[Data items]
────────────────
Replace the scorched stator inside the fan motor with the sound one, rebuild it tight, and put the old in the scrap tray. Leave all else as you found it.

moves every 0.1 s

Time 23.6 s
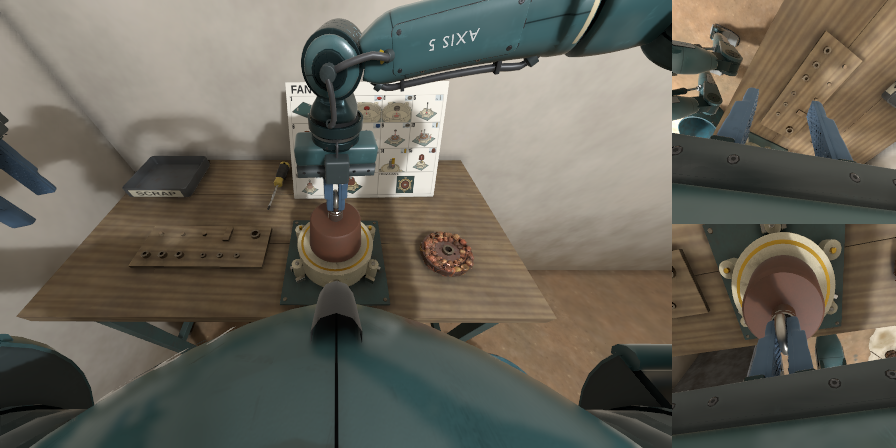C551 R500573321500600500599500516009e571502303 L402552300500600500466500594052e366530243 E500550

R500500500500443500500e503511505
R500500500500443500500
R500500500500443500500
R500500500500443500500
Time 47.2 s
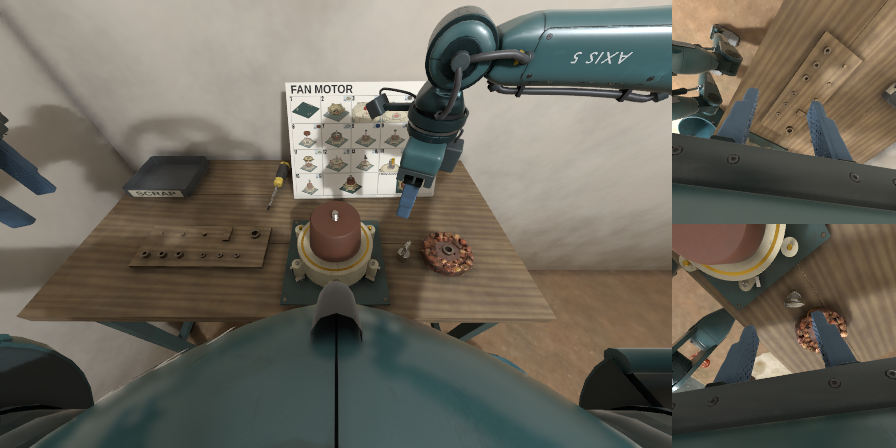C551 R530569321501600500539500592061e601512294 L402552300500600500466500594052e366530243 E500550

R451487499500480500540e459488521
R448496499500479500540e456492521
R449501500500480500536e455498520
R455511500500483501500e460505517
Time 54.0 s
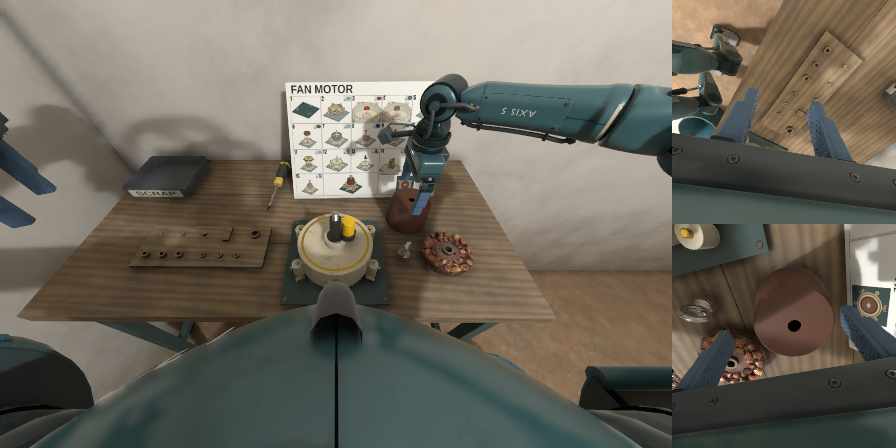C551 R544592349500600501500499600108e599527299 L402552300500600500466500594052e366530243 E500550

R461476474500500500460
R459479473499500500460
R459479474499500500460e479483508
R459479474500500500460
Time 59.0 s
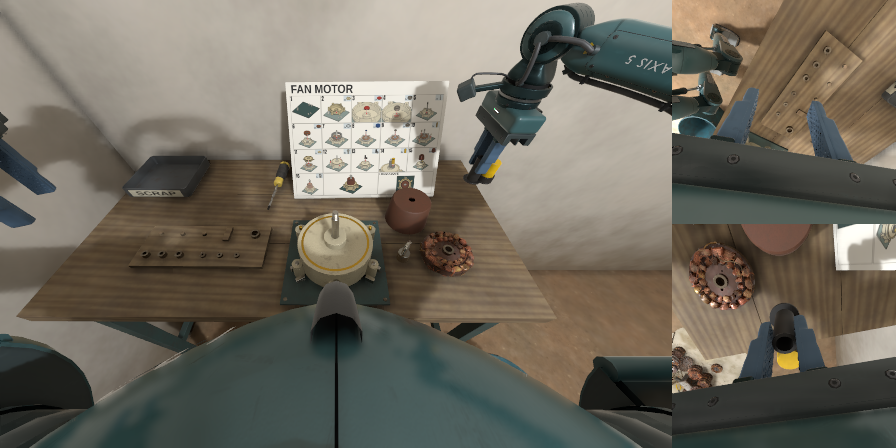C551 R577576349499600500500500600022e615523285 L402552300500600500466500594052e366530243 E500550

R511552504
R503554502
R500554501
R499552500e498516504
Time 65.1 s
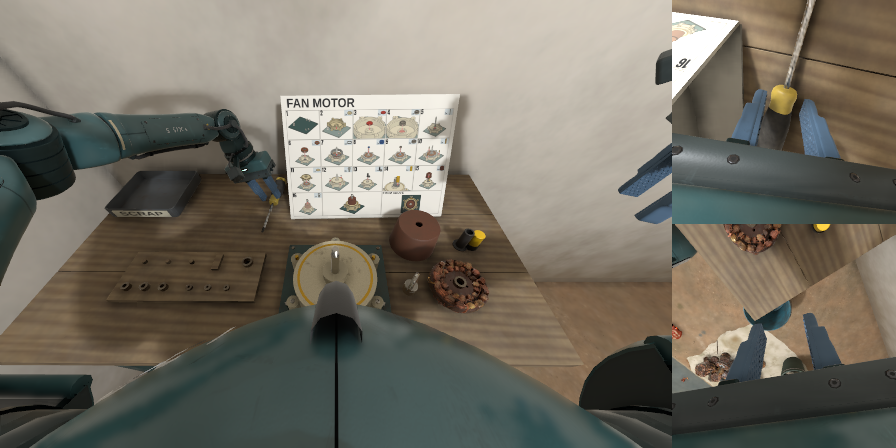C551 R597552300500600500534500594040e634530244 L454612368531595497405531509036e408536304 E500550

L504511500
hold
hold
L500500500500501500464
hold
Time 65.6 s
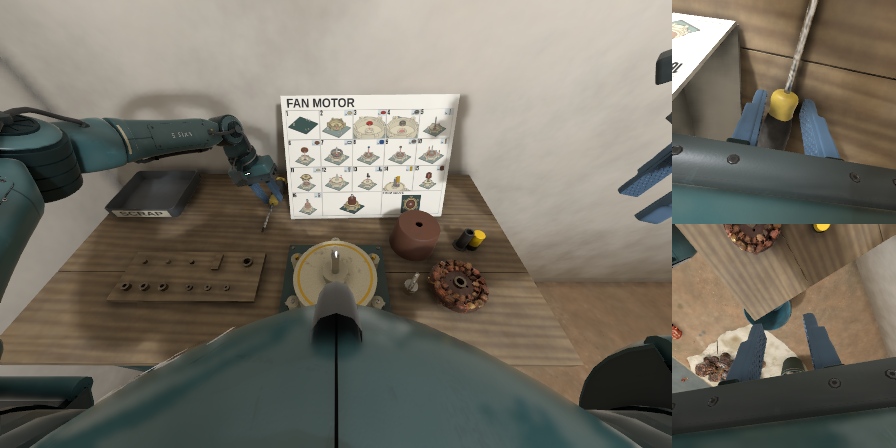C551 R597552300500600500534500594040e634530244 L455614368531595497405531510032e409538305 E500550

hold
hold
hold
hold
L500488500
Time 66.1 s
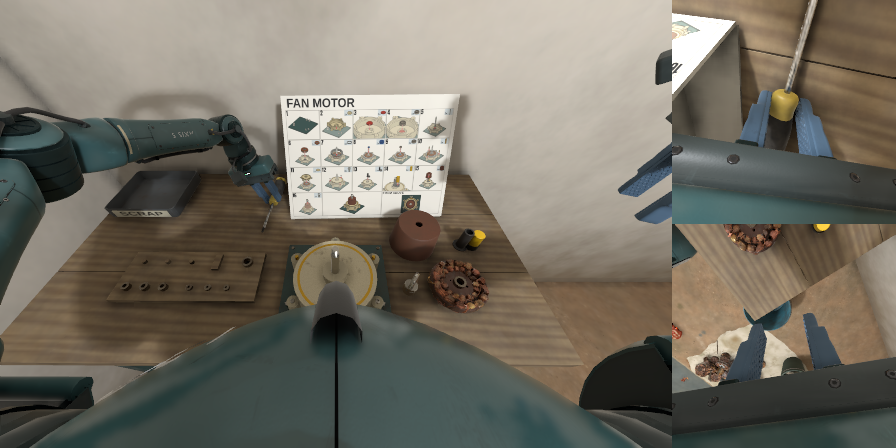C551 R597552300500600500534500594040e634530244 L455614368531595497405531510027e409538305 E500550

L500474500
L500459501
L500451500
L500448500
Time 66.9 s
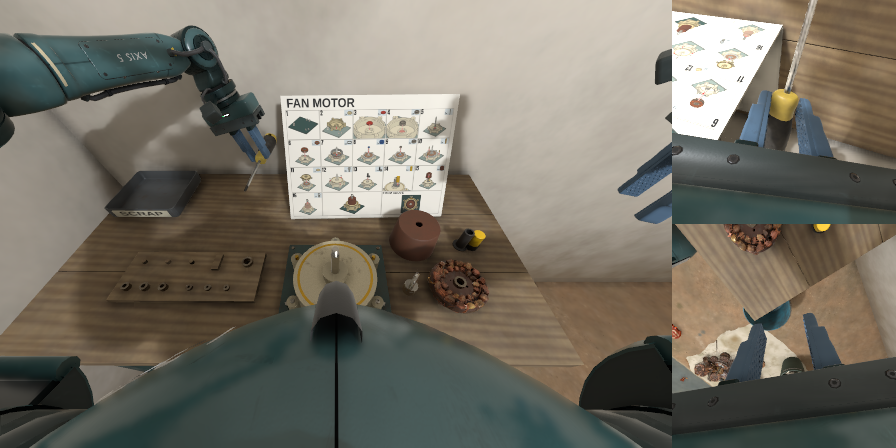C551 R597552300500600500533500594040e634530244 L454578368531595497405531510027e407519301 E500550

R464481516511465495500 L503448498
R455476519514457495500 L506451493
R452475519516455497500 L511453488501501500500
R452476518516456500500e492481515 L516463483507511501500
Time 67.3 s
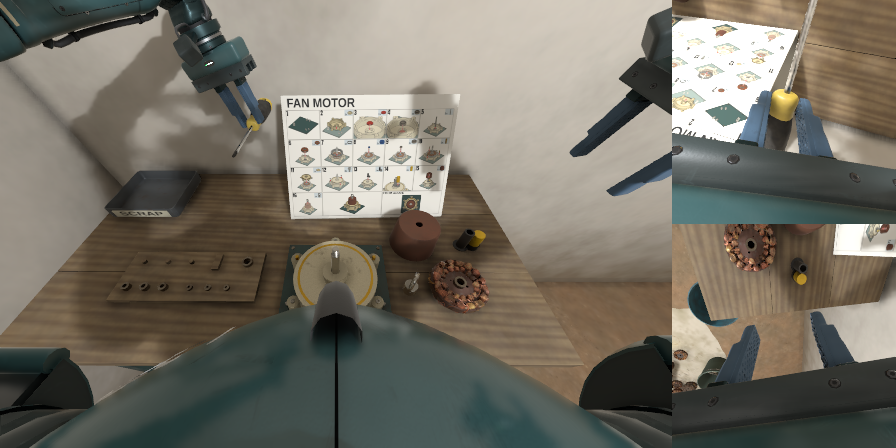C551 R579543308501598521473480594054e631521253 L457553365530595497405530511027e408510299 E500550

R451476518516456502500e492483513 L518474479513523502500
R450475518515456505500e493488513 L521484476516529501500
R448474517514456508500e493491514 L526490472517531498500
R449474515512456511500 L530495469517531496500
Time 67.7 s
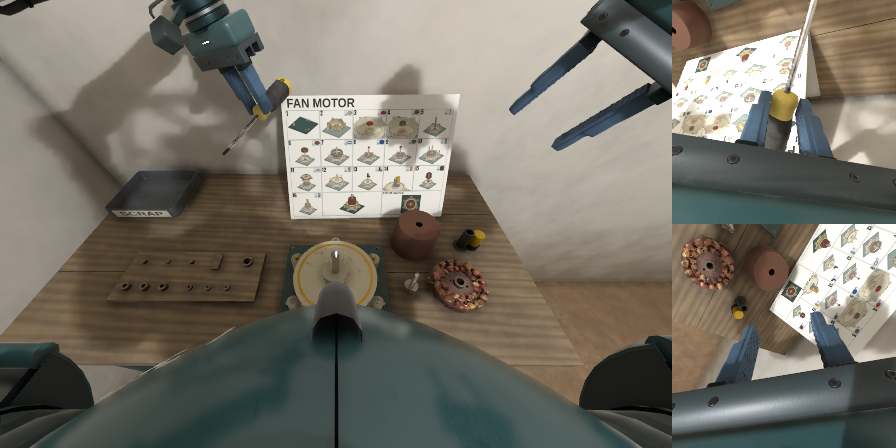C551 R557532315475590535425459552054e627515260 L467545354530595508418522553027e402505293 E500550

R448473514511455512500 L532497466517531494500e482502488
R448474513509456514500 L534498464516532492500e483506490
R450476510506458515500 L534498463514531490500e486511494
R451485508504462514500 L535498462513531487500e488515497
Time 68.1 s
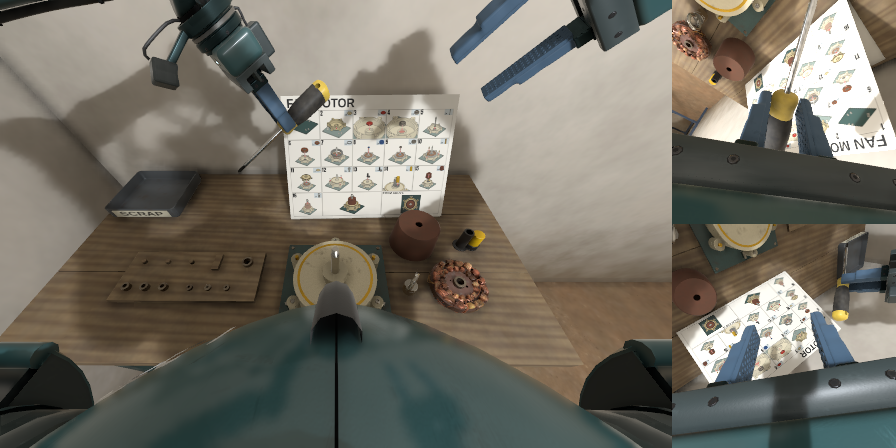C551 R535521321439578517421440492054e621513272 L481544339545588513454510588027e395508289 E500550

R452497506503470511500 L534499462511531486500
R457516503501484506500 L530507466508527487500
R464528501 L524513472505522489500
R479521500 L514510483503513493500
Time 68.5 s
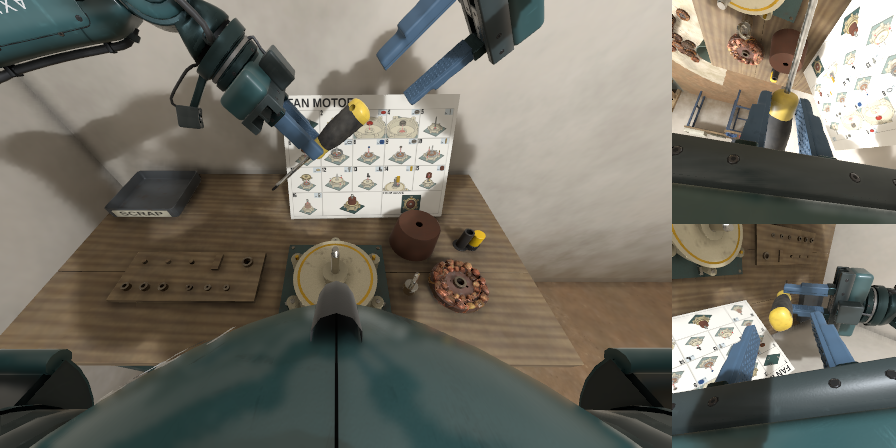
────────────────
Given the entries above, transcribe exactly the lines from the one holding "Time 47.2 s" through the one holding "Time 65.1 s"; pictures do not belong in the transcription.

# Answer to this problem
Time 47.2 s
C551 R530569321501600500539500592061e601512294 L402552300500600500466500594052e366530243 E500550

R451487499500480500540e459488521
R448496499500479500540e456492521
R449501500500480500536e455498520
R455511500500483501500e460505517
Time 54.0 s
C551 R544592349500600501500499600108e599527299 L402552300500600500466500594052e366530243 E500550

R461476474500500500460
R459479473499500500460
R459479474499500500460e479483508
R459479474500500500460
Time 59.0 s
C551 R577576349499600500500500600022e615523285 L402552300500600500466500594052e366530243 E500550

R511552504
R503554502
R500554501
R499552500e498516504
Time 65.1 s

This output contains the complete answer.